Railway station in Caerphilly, Wales

Risca and Pontymister railway station (Rhisga a Phont-y-meistr) is a station on the Ebbw Valley Railway in south-east Wales. It serves the village of Pontymister and the town of Risca. It is located roughly ½ mile south of the original Risca railway station.

The station is located near Ty Isaf School and Mill Street on a site of former railway sidings. The station has two platforms and a park and ride car park. Vehicular access to the station is off Maryland Road, with passenger access off Mill Street.

==Services==
On Mondays to Saturdays, there are two trains per hour between or and . On Sundays, the Cardiff to Ebbw Vale service runs via Newport every two hours.

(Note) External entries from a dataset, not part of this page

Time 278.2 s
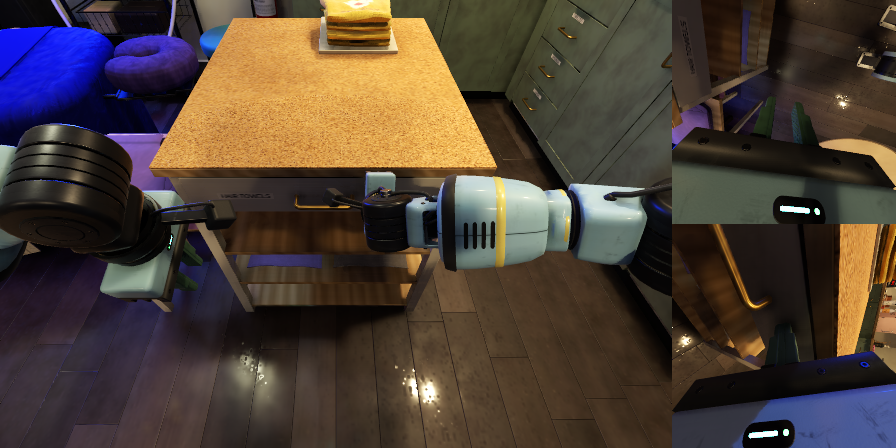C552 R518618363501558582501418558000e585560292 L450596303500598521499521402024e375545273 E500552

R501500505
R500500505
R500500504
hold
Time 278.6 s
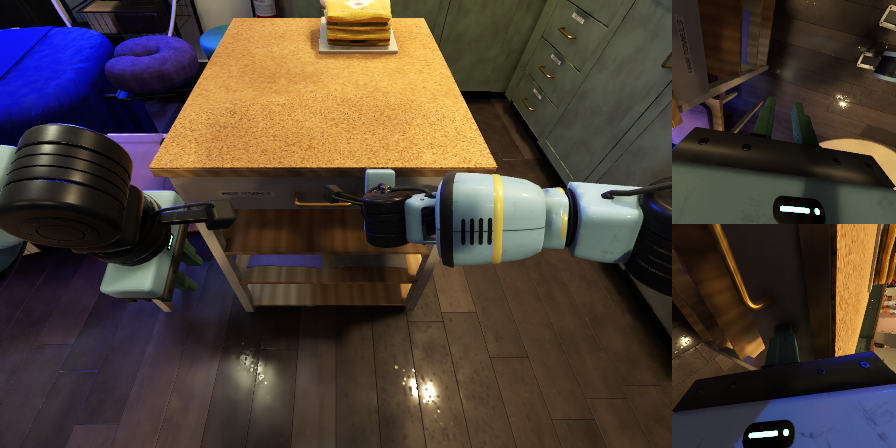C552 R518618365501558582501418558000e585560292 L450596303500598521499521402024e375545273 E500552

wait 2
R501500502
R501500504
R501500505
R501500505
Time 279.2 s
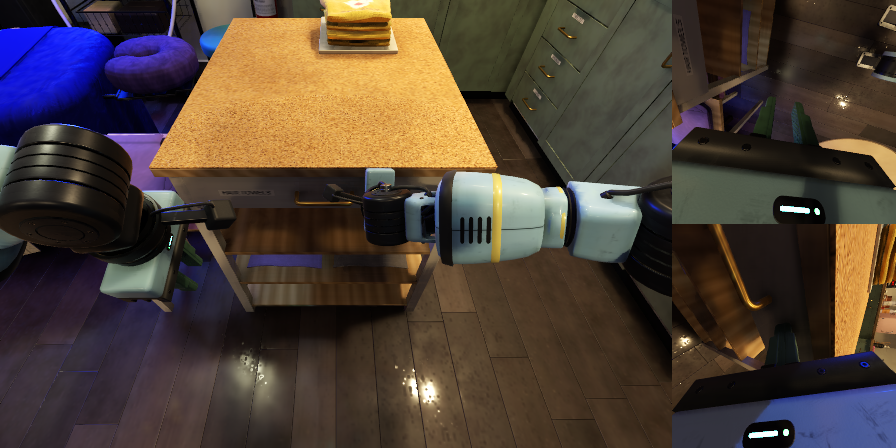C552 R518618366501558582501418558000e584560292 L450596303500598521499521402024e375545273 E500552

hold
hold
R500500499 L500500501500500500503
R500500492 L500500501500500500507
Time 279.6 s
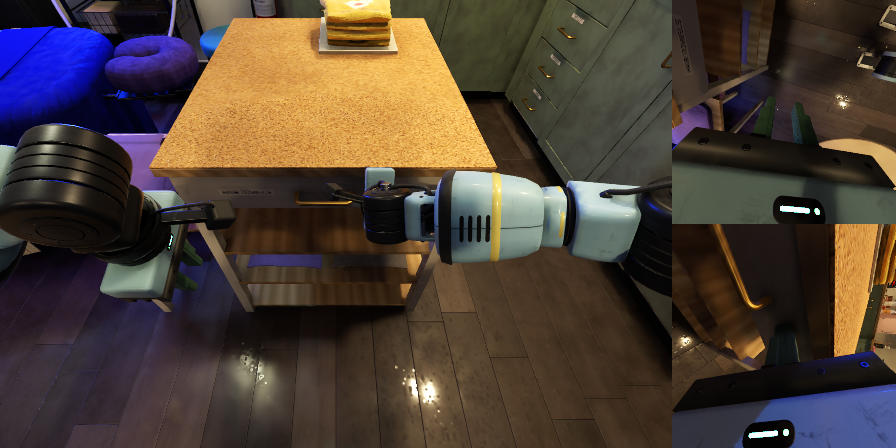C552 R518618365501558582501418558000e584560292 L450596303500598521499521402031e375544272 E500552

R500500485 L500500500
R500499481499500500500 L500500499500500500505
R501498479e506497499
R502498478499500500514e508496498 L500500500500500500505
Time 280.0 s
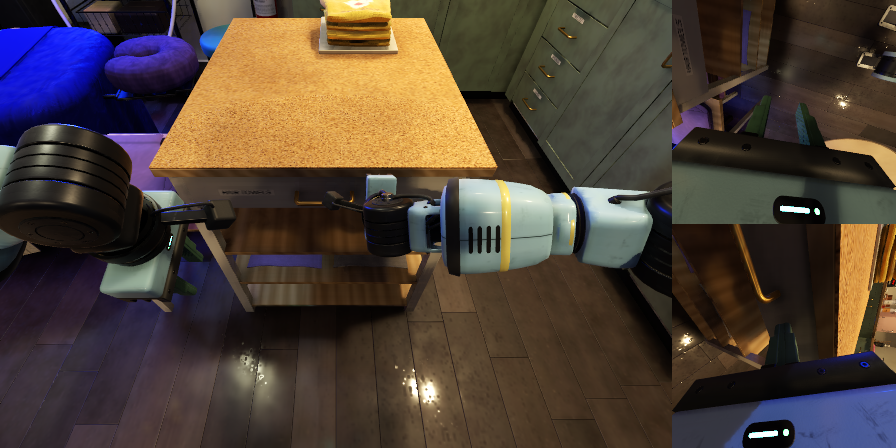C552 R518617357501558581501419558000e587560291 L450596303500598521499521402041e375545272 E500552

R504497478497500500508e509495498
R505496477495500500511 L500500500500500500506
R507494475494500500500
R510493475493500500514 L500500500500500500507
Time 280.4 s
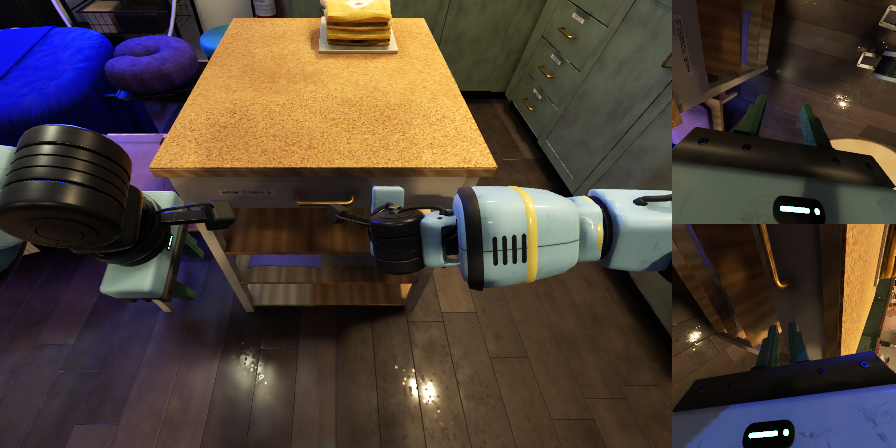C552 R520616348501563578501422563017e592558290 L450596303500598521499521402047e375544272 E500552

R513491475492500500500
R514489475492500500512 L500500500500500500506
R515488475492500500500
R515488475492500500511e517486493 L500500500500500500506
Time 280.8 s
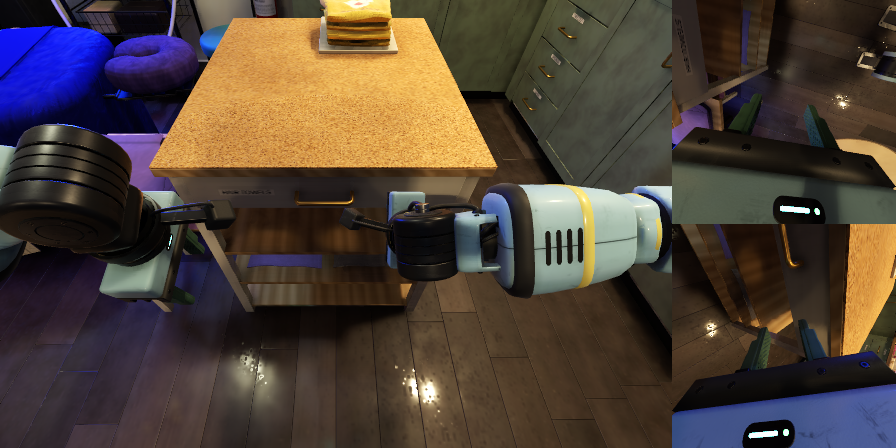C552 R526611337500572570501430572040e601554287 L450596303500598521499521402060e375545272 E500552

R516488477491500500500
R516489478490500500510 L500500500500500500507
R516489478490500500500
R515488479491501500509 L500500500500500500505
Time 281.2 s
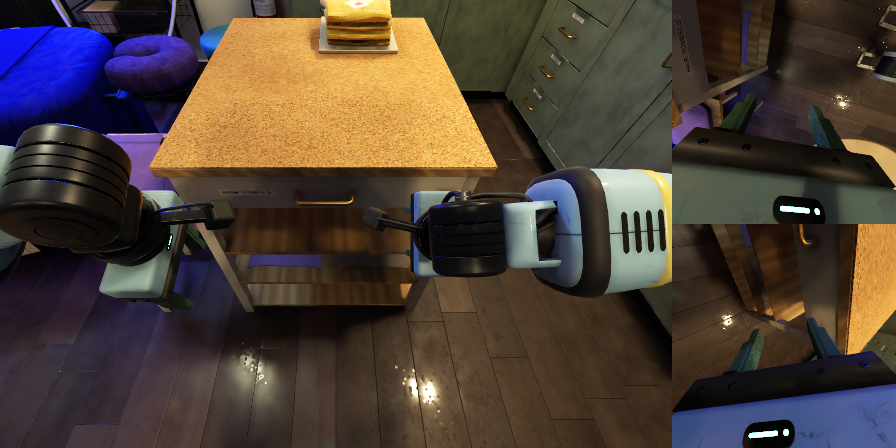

| Preceding station | National Rail |  |  | Following station |
|---|---|---|---|---|
| Crosskeys |  | Transport for Wales Cardiff / Newport - Ebbw Vale Town |  | Rogerstone |

==History==

The first steam locomotive passenger train ran on the Monmouthshire Railway and Canal Company Western Valley line on Monday 23 December 1850, with service running twice in each direction (to Ebbw Vale and to Newport) each weekday.

The MRCC had been running the canals and horse-drawn carriages on their tram-roads which went through Risca from 1795.

Passenger services on the original line ended in 1962.